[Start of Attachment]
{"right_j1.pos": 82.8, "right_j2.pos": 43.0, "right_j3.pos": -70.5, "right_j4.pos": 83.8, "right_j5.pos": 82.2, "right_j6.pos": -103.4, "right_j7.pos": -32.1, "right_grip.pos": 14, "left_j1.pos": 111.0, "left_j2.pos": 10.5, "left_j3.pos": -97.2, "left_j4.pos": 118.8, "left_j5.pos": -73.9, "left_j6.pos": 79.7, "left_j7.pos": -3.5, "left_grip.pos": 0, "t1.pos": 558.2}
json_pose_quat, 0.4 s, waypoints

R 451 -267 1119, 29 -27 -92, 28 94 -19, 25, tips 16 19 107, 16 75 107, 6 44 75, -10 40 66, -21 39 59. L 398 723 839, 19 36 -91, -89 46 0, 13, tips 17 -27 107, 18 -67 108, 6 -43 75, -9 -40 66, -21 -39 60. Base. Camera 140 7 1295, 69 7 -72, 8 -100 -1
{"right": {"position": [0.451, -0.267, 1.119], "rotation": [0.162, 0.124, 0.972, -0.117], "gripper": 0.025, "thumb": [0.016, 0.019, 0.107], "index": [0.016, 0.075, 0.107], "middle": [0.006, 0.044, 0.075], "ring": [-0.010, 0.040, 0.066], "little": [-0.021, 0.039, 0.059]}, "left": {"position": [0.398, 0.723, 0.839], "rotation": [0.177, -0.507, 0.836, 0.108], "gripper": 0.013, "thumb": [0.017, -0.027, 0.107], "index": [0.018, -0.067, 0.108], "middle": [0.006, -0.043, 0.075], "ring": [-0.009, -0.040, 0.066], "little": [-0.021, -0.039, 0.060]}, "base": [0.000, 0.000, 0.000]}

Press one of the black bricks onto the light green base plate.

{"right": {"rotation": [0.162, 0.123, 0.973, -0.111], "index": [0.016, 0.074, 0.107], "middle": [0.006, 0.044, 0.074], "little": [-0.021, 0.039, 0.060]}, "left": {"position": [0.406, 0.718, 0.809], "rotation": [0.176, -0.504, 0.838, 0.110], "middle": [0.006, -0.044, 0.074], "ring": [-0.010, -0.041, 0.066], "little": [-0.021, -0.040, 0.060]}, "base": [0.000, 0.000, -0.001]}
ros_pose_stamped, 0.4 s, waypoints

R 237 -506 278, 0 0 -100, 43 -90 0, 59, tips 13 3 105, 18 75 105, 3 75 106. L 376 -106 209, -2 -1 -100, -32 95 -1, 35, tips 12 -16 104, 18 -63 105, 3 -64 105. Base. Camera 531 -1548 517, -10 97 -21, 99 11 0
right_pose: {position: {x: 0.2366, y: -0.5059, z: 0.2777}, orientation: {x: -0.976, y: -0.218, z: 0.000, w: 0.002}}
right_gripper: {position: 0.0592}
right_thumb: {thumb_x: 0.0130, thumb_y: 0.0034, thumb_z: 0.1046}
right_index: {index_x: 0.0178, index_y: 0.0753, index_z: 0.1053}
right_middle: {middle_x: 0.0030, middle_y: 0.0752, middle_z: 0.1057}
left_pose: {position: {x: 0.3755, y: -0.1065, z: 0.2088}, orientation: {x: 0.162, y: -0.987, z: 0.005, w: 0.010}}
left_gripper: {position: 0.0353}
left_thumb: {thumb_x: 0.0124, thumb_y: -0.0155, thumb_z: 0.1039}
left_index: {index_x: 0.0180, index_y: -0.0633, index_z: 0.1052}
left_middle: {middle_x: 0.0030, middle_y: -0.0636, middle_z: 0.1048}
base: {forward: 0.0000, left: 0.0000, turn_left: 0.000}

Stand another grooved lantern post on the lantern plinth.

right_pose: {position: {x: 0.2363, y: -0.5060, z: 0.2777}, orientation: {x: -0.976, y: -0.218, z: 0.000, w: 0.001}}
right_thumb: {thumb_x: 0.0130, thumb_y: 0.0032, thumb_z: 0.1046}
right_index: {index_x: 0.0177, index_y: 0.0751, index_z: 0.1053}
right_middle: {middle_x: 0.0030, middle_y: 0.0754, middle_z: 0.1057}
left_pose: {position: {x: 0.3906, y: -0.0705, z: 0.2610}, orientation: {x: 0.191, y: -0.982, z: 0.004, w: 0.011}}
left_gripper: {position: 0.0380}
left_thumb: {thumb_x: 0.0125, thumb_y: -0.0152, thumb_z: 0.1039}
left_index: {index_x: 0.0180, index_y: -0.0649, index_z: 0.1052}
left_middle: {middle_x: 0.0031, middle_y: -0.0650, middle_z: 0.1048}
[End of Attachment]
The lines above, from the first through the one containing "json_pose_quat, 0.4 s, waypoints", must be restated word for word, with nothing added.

{"right_j1.pos": 82.8, "right_j2.pos": 43.0, "right_j3.pos": -70.5, "right_j4.pos": 83.8, "right_j5.pos": 82.2, "right_j6.pos": -103.4, "right_j7.pos": -32.1, "right_grip.pos": 14, "left_j1.pos": 111.0, "left_j2.pos": 10.5, "left_j3.pos": -97.2, "left_j4.pos": 118.8, "left_j5.pos": -73.9, "left_j6.pos": 79.7, "left_j7.pos": -3.5, "left_grip.pos": 0, "t1.pos": 558.2}
json_pose_quat, 0.4 s, waypoints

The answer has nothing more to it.